Klara, tu lo estas haciendo muy bien. Ofreces tu trabajo, que muchos valoramos, grabas tus discos, asistes a diferentes eventos con motivo de tu trabajo, y en definitiva haces lo que a ti te gusta. El periodista que se acerque a ti atraido por tu popularidad, que pague una exclusiva, y por supuesto incluso diria que bajo un contrato de condiciones con el fin de evitar manipulaciones. Si como se dice, todos tenemos un precio, pues que se pague.

Antonio Vida 2017-11-08

Mas claro el agua. Vive tu vida felizmente y pasa de aquel que sea toxico.

Jorge 2017-11-08

Mas claro el agua...alejarse de ideologí­as polí­ticas de cualquier color es la mejor opción . Clara el arco del triunfo esta mudo desde q te has marchado

Jose Perez Soto 2017-11-09

Estimada Klara:

No esperes entender nunca a los españoles.

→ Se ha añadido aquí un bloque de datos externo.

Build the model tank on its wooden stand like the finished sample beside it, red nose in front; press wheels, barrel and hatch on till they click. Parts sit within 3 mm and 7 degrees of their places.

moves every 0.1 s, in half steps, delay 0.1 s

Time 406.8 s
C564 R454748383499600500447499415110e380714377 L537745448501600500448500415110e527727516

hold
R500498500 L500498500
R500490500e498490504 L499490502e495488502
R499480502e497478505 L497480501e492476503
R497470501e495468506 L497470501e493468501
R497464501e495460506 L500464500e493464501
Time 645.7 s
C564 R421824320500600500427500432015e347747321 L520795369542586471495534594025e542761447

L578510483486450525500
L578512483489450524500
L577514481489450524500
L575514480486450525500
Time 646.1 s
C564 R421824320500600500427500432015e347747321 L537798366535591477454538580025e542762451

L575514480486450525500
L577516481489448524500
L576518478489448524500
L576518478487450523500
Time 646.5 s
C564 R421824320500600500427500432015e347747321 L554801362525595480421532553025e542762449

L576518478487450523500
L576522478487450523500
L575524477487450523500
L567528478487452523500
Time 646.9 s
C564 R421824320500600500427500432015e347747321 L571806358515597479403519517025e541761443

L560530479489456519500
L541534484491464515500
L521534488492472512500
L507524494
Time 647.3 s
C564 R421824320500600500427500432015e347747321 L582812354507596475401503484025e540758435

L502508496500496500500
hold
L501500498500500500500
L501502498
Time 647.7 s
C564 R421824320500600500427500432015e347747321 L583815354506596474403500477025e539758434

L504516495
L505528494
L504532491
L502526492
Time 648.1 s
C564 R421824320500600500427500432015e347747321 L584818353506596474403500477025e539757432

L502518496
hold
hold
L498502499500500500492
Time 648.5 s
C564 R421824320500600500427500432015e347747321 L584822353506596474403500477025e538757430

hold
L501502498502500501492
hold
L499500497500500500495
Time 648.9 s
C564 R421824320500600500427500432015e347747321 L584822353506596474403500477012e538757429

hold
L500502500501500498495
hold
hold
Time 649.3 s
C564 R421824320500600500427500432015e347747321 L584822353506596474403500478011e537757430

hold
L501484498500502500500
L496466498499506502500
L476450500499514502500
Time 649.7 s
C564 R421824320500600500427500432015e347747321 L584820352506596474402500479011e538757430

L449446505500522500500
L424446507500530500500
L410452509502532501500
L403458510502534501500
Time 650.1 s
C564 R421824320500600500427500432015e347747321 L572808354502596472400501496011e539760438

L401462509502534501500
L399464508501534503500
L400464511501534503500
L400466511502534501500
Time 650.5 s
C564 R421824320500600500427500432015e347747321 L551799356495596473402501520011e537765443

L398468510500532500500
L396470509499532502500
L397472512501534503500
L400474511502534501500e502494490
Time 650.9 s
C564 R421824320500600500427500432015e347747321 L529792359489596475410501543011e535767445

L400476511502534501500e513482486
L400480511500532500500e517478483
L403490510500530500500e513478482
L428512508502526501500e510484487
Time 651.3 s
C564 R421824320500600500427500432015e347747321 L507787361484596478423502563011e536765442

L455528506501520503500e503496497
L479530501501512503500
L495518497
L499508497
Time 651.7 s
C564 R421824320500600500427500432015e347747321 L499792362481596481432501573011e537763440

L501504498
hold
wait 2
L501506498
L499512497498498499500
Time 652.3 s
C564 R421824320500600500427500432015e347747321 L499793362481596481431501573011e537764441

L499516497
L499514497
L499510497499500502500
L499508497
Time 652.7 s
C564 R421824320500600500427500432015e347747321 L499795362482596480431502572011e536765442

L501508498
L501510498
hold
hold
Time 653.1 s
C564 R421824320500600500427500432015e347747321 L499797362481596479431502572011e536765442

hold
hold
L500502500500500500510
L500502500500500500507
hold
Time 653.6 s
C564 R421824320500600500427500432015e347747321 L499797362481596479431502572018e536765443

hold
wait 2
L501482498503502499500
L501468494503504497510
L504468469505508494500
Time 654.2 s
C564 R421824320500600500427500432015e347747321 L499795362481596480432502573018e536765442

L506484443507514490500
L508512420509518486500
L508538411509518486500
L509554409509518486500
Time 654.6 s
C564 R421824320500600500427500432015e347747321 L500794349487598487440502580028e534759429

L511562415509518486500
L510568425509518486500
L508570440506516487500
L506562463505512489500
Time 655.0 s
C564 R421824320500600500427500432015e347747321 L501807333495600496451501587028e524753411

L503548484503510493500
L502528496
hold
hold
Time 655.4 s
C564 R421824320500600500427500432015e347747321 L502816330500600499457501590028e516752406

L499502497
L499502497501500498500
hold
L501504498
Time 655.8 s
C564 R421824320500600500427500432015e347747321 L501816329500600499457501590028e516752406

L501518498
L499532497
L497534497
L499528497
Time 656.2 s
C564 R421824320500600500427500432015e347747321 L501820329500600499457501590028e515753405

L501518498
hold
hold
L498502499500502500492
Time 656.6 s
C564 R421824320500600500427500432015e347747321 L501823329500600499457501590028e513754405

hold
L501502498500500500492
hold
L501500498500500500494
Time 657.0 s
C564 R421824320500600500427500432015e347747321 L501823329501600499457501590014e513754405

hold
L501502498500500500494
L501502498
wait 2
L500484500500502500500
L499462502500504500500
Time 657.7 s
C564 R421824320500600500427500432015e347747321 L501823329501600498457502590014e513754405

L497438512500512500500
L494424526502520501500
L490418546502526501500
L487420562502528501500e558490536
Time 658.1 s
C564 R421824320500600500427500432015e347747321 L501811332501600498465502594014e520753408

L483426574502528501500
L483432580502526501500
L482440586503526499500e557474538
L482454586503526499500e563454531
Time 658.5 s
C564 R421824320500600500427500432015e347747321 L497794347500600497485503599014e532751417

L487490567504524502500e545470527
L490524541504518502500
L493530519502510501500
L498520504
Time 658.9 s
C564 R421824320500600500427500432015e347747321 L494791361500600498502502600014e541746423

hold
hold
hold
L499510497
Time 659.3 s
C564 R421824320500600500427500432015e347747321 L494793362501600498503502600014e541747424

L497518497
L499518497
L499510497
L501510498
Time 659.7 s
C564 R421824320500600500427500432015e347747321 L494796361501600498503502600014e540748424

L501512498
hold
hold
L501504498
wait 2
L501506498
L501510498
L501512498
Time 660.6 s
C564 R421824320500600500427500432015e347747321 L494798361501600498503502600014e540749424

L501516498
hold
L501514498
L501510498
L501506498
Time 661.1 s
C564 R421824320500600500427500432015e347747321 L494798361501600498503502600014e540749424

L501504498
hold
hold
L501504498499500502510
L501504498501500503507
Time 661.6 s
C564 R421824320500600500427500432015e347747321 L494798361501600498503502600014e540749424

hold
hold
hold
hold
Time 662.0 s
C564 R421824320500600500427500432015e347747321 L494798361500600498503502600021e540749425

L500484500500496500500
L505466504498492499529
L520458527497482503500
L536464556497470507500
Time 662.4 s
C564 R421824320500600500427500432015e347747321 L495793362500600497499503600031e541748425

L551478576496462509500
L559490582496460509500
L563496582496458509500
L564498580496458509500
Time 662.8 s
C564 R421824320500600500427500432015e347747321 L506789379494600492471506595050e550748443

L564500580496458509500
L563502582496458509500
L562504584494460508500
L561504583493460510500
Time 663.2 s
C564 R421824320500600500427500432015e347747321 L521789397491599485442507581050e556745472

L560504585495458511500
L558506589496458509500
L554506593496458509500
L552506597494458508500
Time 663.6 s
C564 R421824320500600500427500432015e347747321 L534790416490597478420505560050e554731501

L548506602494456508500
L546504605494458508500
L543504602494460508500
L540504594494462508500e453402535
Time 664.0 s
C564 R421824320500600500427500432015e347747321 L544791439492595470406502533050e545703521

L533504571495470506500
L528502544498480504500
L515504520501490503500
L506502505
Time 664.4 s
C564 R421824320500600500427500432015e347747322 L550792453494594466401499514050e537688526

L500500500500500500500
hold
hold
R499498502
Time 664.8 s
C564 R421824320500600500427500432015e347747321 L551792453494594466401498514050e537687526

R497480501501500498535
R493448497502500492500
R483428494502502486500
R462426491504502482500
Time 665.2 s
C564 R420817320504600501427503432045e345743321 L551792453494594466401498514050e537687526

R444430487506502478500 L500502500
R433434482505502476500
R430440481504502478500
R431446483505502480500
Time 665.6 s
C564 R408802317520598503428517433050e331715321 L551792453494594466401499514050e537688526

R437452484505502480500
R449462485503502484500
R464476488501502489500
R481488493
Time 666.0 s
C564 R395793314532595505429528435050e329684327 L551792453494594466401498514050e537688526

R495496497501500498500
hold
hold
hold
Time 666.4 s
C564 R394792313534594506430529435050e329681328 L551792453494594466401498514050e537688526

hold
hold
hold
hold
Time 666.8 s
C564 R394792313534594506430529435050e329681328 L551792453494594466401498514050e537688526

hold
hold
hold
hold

De hecho, ni nosotros mismos lo conseguimos, y eso que llevamos varios siglos intentándolo.

Pero no nos juzgues mal. No somos hostiles contigo por ser extranjera. Lo somos con nosotros mismos, y nuestro eternos complejos. Tu simplemente te cruzastes por medio, como han hecho otros tantos miles de extranjeros y que, como ellos, no conseguís entendernos. Y no os falta razón: vosotros utilizáis el sentido común... nosotros utilizamos el sentido visceral.

Eres una gran profesional, y una mejor persona. No nos tomes en cuenta a nivel colectivo, y si a nivel individual. Justo ahí está nuestro fuerte: el persona a persona, nos entregamos al otro en cuerpo y alma....pero claro, eso no parece lo normal visto desde fuera.

Y en cuanto a los malos periodistas eso, por desgracia, no es exclusivo de aquí­. Solo hay que ver como se enjuicia desde fuera tan a la ligera los problemas que estamos teniendo ahora con el tema catalán... donde muchos corresponsales extranjeros aquí­ se ponen a enjuiciar algo que ni entienden ni comprenden... En todos los lados hay garbanzos negros.

Tu sigue progresando profesionalmente, y no hagas caso del entorno que, aparentemente, te pueda parecer hostil.

Un fuerte abrazo.

Belen D.C. 2017-11-11

Siento que ese sea el recuerdo que te llevas de Córdoba, no todo es así y no todos somos así­ en esta ciudad... Espero que además de esto que relatas, y que lamento mucho que te haya sucedido, te hayas llevado en el corazón otras anécdotas y recueros. Un abrazo. Se te echa de menos!!

Eduardo Amo del Prado 2017-11-11

Pese a toda la morralla, siempre seras Klara, la princesa de la puerta del puente, que sin ti nunca volverá a ser la de antes.